Strage di Erba, 11 dicembre 2006. In provincia di Como, vengono uccisi Raffaella Castagna, il figlio Youssef Marzouk, la nonna Paola Gelli e la vicina di casa Cherubini. Si salva solo il marito di quest’ultima, Mario Frigerio perchè creduto morto. Il 3 maggio 2011, la Cassazione ha definitivamente condannato Olindo Romano e Rosa Bazzi (già condannati all’ergastolo) colpevoli. Ad oggi molti però, restano i dubbi da chiarire, sulle prove, sull’inchiesta, sulle carte. Da queste ultime in esclusiva, Notte Criminale, intervista Paola D’amico e Stefania Panza, autrici di “Erba, analisi di un delitto.

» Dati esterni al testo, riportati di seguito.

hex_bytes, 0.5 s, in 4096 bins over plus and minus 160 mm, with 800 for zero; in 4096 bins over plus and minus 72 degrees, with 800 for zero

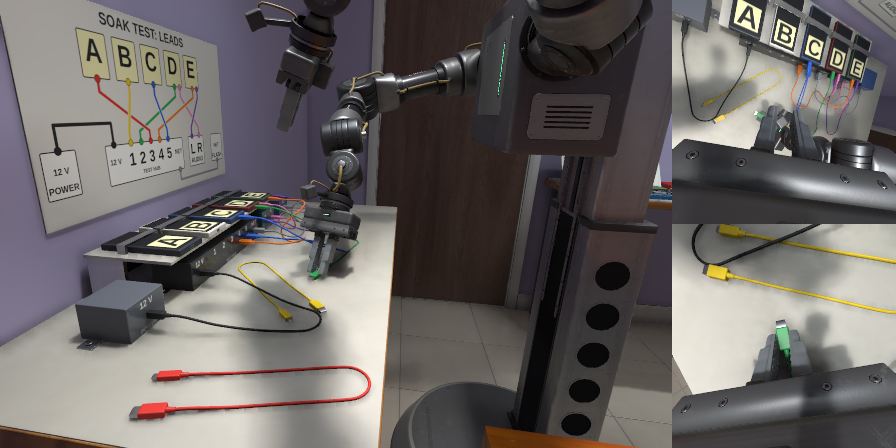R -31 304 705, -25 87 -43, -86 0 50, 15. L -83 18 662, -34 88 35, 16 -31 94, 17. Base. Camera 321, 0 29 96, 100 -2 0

Una strage imperfetta”
QUI la prima parte dell’intervista, QUI la seconda.
Tornando sulla scena del crimine e analizzando atti e fatti, come avete fatto voi, sembra quasi impossibile che siano stati loro (a partire dalle distanze, le modalità di uccisione, gli schizzi di sangue trovati in mansarda, dalle testimonianze dei soccorritori) Perché a tutto ciò non è stato dato valore? Perché non si è andati a verificare ad esempio le telecamere a circuito del Mc Donald’s? Perché riprendere delle impronte già prese? Perché farlo fare a chi non ha l’autorizzazione? cosa è successo in quelle 3 ore?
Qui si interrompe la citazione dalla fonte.